Un episodio ocurrido en el barrio San Pedrito, en la provincia de Jujuy, volvió a encender el debate sobre el acoso, la violencia simbólica y el uso del espacio público para resolver conflictos personales. Un hombre decidió colgar varios pasacalles con mensajes dirigidos directamente a su expareja, con frases cargadas de reproches, humillación y advertencias. Sin embargo, lejos de generar apoyo, su accionar desató una ola de críticas y burlas en redes sociales.

Los carteles fueron colocados en al menos siete puntos distintos del barrio, muchos de ellos zonas de alto tránsito peatonal y vehicular. El objetivo era claro: exponer públicamente a la mujer y hacer visible un conflicto privado. Los mensajes, escritos en letras rojas y de gran tamaño, acusaban a la destinataria de haberle “arruinado la vida” y de haber destruido una familia, además de incluir frases que buscaban desacreditarla moralmente.
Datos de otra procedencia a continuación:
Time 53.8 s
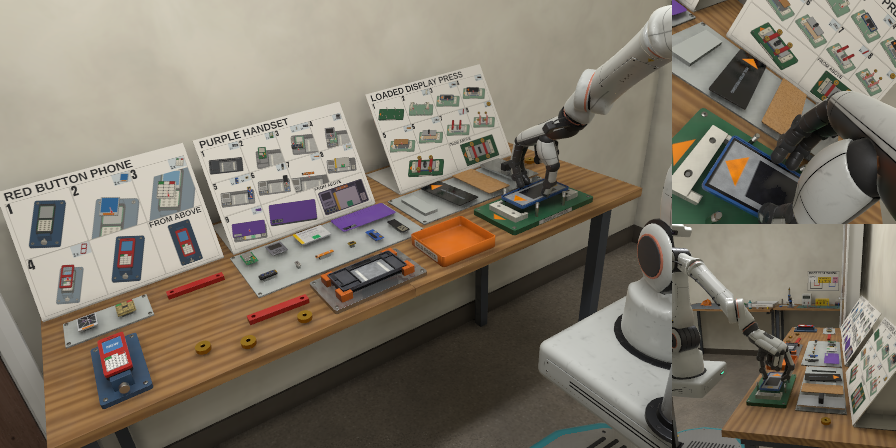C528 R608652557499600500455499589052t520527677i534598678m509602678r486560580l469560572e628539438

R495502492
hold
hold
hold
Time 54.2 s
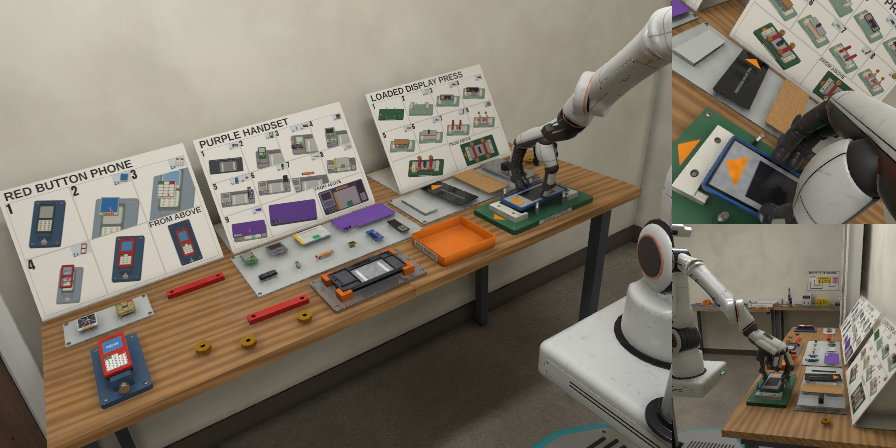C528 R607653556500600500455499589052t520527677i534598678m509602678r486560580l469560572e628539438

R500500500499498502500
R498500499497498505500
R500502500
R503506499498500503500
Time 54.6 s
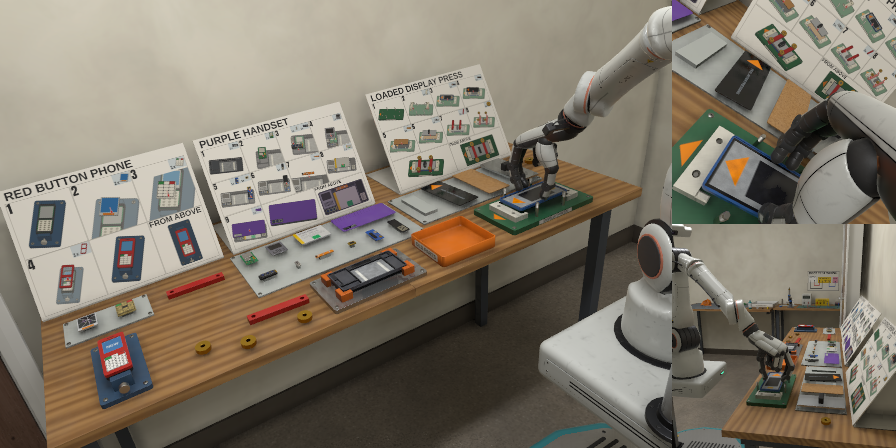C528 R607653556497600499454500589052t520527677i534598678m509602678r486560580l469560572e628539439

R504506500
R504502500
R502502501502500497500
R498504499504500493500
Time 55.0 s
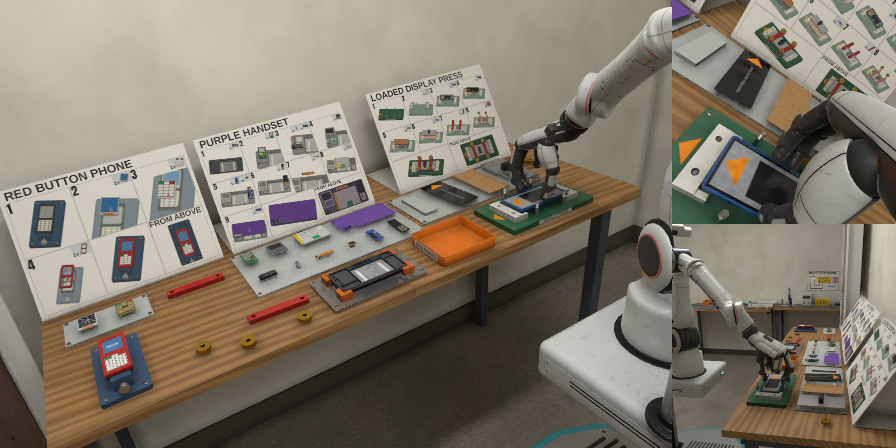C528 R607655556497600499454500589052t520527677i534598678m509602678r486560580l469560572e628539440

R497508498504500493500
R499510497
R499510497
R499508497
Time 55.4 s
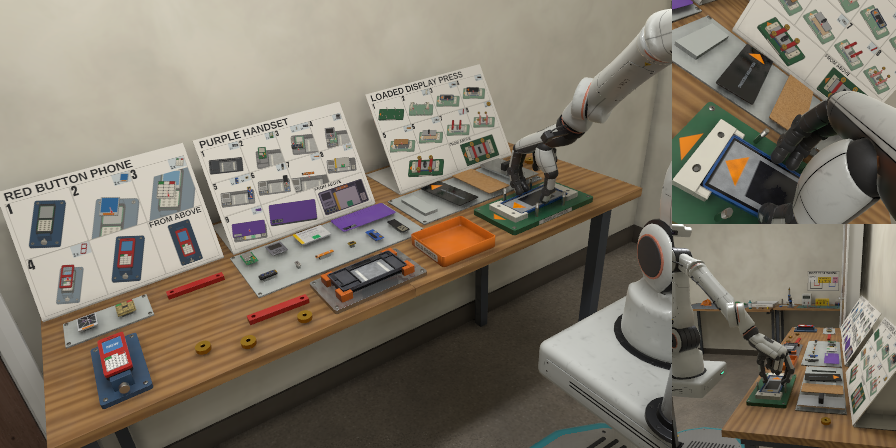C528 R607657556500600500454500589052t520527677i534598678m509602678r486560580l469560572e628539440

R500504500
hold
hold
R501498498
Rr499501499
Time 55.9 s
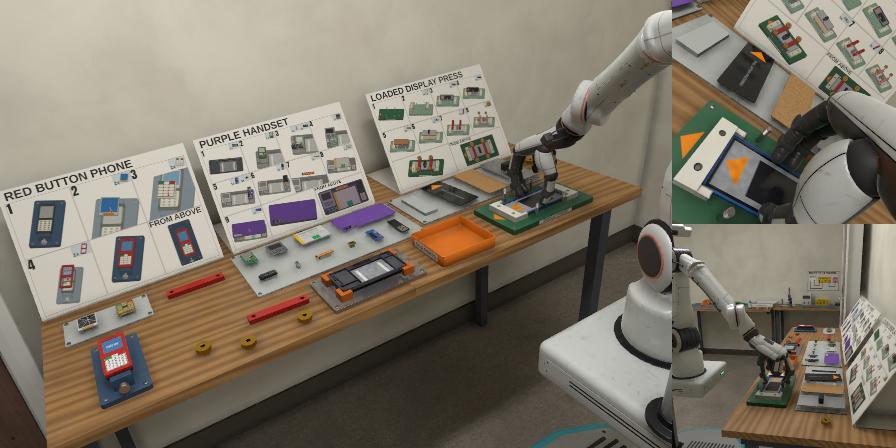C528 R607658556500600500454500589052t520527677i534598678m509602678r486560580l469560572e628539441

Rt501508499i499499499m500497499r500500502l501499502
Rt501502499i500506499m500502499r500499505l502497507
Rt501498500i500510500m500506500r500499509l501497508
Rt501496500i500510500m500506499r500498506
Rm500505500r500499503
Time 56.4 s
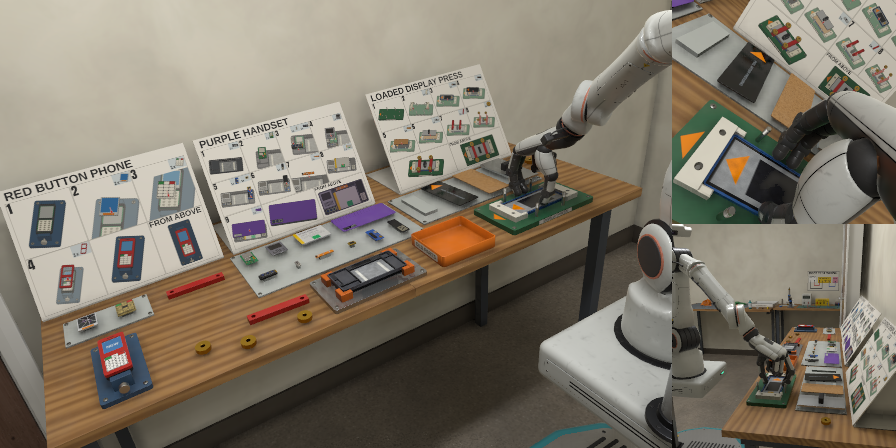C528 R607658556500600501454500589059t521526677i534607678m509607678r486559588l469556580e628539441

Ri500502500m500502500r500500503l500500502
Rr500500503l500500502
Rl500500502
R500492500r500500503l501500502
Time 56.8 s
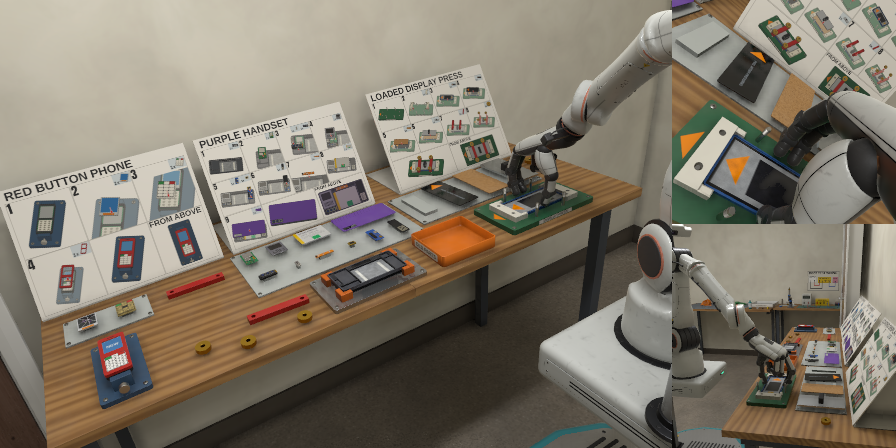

Vecinos del sector relataron que los pasacalles aparecieron casi de un día para otro, generando sorpresa e incomodidad. Más allá del contenido, lo que llamó la atención fue la insistencia y la repetición del mensaje en distintos puntos del barrio, lo que para muchos refuerza la idea de hostigamiento y no de un simple desahogo emocional.

El medio local Qué Pasa Jujuy recorrió la zona y confirmó la presencia de los carteles, incluso transmitiendo en vivo por redes sociales. Durante el recorrido, se mencionó que cada pasacalle puede tener un costo estimado de entre 4.000 y 6.000 pesos argentinos, lo que evidencia una inversión económica considerable para sostener el escrache.

En redes sociales, la reacción fue mayoritariamente de rechazo. Usuarios cuestionaron la exposición pública, el tono intimidante y el intento de responsabilizar a la mujer mediante mensajes que rozan la amenaza y el chantaje emocional. Otros ironizaron sobre el contraste entre el discurso de “no querer verla más” y el despliegue de recursos para mantener el conflicto visible ante todo el barrio.

Especialistas en temas de violencia de género advierten que este tipo de conductas no deben minimizarse. Aunque no haya agresión física, el hostigamiento público, la humillación y la intimidación forman parte de dinámicas de violencia psicológica que pueden escalar si no se abordan a tiempo.

El caso también abre una discusión más amplia sobre los límites del escrache, el uso del espacio público y la responsabilidad individual al manejar rupturas sentimentales. En tiempos donde los conflictos privados fácilmente se trasladan a la calle o a las redes, este episodio deja una lección clara: lejos de resolver una situación, la exposición y el señalamiento suelen volverse en contra de quien los ejerce.